March 11, 2005
Homeless shelter on the rocks
“We can’t afford to go on like this”
GREG YOUNGER-LEWIS
William Lawrey, manager of the Oqota Emergency Shelter in Iqaluit, is working for free in order to keep the door open for the 14 men who call the facility home. (PHOTO BY GREG YOUNGER-LEWIS)
|
Community volunteers are considering closing the doors to Nunavut’s only homeless shelter and home for troubled youth because of what they call “sluggish” bureaucracy tying up their funds.
Bill Riddell, chair of the Illitiit Society overseeing the two projects in Iqaluit, said the group has lurched from one funding crisis to the next since opening the youth cottage two years ago.
But the budget crunch has never been this bad, where volunteers are starting to pay out of their own pocket for expenses.
“We can’t afford to go on like this,” Riddell said. “We’re barely able to make it through.”
The society is waiting on $224,000 in federal funding handled by the City of Iqaluit’s Niksiit Committee under the government’s Continuum of Care program. Although the committee received the applications for funding in October, city council didn’t approve the request until earlier this week.
The funding application still needs final approval from federal officials, who haven’t indicated if or when the money might be delivered.
Riddell said the delay is forcing shelter volunteers to guess whether they can afford to keep running the two projects, the Oqota Emergency Shelter and the Youth Cottage.
He said the Illitiit board considered closing them last week when they found there was no money to pay staff at the two sites.
But then the shelter manager bought them some time by offering to work for free until finances were sorted out. Late last week, an Iqaluit resident donated $2,000, and the territorial department of health and social services chipped in another $1,000.
Riddell said he’s hopeful that more funding will come through, but warned that Nunavut has to start taking homelessness more seriously.
“No matter what anyone says, homelessness is the major crisis of Nunavut,” Riddell said. “People don’t understand that.”
Increased housing problems and lack of support for shelters are creating a “culture of homelessness” in Nunavut, according to Riddell.
He explained that a generation of Nunavummiut are growing up in a desperate situation, where people value life less than they did in the past.

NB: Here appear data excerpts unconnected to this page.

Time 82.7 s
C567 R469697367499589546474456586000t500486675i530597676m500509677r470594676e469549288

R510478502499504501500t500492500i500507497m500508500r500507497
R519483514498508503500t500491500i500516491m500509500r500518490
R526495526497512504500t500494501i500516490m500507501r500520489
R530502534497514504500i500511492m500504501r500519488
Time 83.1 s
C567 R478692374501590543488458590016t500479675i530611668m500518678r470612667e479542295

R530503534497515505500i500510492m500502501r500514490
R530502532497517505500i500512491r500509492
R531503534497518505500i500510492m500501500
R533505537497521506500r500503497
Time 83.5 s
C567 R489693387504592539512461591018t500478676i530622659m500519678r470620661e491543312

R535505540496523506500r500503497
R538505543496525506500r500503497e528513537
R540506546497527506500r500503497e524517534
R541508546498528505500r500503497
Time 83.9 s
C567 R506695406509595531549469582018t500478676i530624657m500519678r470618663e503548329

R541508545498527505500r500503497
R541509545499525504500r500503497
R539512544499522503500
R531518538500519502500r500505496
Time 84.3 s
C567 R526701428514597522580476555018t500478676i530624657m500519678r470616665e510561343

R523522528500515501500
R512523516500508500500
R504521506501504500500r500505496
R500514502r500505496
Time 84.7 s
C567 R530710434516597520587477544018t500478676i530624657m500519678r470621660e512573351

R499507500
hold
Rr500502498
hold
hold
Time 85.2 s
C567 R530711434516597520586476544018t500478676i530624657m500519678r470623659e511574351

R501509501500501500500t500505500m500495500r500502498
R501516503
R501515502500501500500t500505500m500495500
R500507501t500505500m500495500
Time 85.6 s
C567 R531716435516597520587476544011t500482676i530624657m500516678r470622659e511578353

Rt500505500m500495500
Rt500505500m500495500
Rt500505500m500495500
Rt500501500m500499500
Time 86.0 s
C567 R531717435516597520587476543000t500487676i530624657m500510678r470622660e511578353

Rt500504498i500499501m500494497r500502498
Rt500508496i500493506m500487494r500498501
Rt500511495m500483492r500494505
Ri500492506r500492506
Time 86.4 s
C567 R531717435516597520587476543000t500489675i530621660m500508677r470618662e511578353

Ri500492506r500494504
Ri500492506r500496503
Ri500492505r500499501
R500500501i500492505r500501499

Previously, Inuit had stable homes where traditions could be passed on.
Riddell said now, the poor of Nunavut can’t afford a permanent family home to provide stability.
“I see it as the absolute destruction of a culture,” Riddell said.
Ed Picco, minister of homelessness for the government of Nunavut, said help could be on the way.
Picco said that this year’s territorial budget will be the first to put funding aside for Nunavut’s homeless.
If MLAs approve the proposed budget, Picco hopes he will have $100,000 to help community groups fight homelessness.
However, he said that the new funding is specifically meant to help local agencies leverage money from other homelessness programs, like the federal government’s Supporting Community Partnerships Initiative.
“We’re not opening a shelter or anything,” Picco said.
Annie Gordon, a councillor on Iqaluit’s Niksiit committee, said she is sorry about leaving the shelter and youth cottage in limbo since last fall.
Gordon said the committee was slow to approve the money because the committee needed time to find ways of trimming the budgets of the 10 community projects that they were evaluating.
“It’s been a long process,” Gordon said. “They’ve waited for a long time.”
Gordon promised that the committee would be quicker in the future, although she didn’t know if the federal government planned to give the city more funding for community projects, like the shelter and youth cottage, next fiscal year.